That's certainly one route to take. It's not the most dynamic or flexible, as you well know. I suggest that you create these movieclips via ActionScript. Since they're empty movieclips you will want to use the createEmptyMovieClip() method not the duplicateMovieClip method.Quote:
I have created 60 movieclips in the stage. They have instance names given of image1, image2, image3, image4, etc. The last one in series is image60.
It certainly works and I do use it in some instances. Technically it was deprecated after Flash 5 & AS1, but it will still work. The official way is to do it with arrays, but I find arrays to be a little cumbersome in some instances. If you're going to do the rest of setup with the same logic as you currently have, eval will work fine for you. Otherwise, switch to an array.Quote:
I borrowed eval from one of your earlier posts. Is that the correct technique?
That's because you're starting your loop at i=1 and then setting the _x property with i*100. So the first one will have a _x property of 100. You'll want to start the loop at 0, so that the first value will equal 0.Quote:
The first image starts 100 pixels from the left hand edge. I would like to make it flushed against it.
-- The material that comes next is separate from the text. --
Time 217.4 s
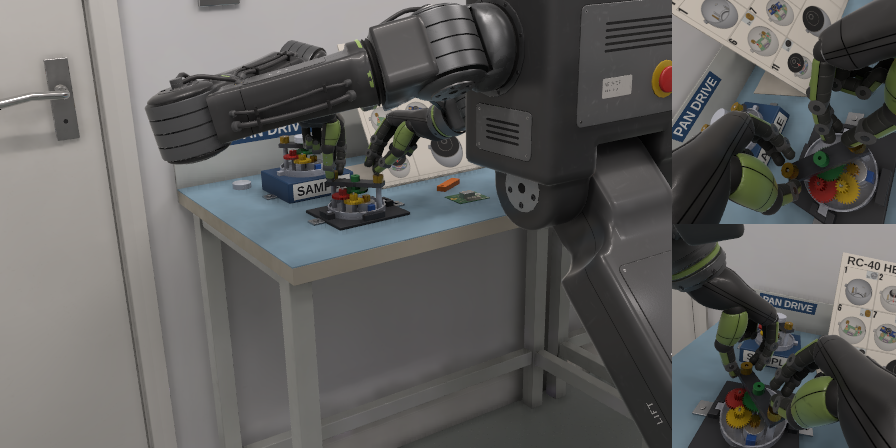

Also, instead of doing all of those if statements, you can declare a variable that keeps track of how many items you've added to the stage. When you reach the limit, reset the variable and increment the _y variable by 100.
Here is an example of how it is done. It's a full browser width application. If you resize the browser and refresh, it will automatically calculate how many images to add to each row. When you test it locally (the source is included on the page, as always) it looks a little better because the images load more organically. When I just tested it online, the images load sequentially, which is not what I wanted. If I were deploying this I'd change that. But, alas, I'm not.Quote:
I research createDuplicateMovieClip but I cannot make it work. How do I make it so that I can use any amount of clips, not just 60. How can I make it so that I do not have to create 60 image cliops.
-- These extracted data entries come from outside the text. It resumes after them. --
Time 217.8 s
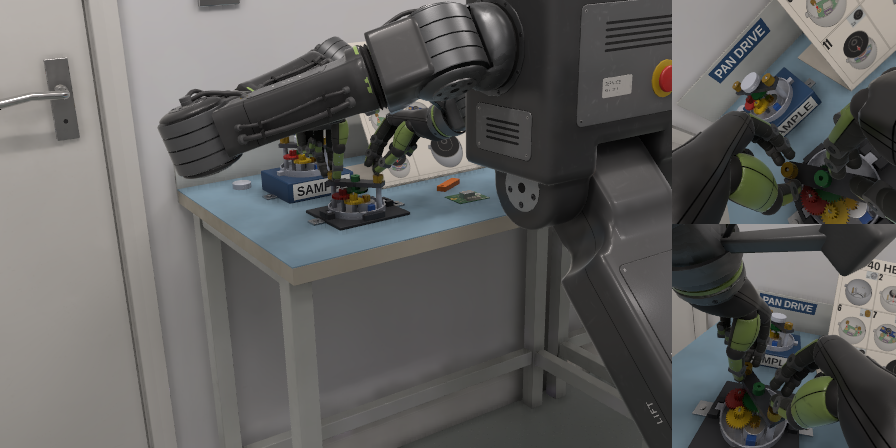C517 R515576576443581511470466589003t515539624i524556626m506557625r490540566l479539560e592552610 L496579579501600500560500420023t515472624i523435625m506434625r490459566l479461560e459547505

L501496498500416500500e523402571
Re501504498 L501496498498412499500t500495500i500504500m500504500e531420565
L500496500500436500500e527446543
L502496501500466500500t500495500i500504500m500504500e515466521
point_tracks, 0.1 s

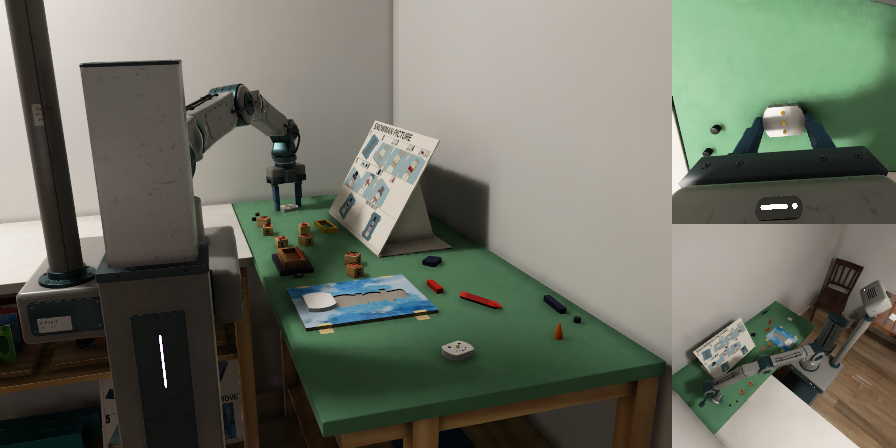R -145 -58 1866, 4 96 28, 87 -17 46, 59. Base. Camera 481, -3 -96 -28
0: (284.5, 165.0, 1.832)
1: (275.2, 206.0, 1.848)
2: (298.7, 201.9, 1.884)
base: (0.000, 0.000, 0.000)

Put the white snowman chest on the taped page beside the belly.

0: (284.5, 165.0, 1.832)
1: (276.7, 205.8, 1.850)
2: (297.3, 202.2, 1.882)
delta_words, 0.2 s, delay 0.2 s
It's random so when you refresh, images will switch. I also added a fun little mouse over effect to light/dim the movies. This also proves my point about keeping things simple. The only "animation" I'm doing here is an alpha (transpareny) tween on a black layer that's above each image. It's two/three lines of code but it makes a dramatic impact.
This should get you started. I've commented out the source so you shouldn't have any problems adapting it.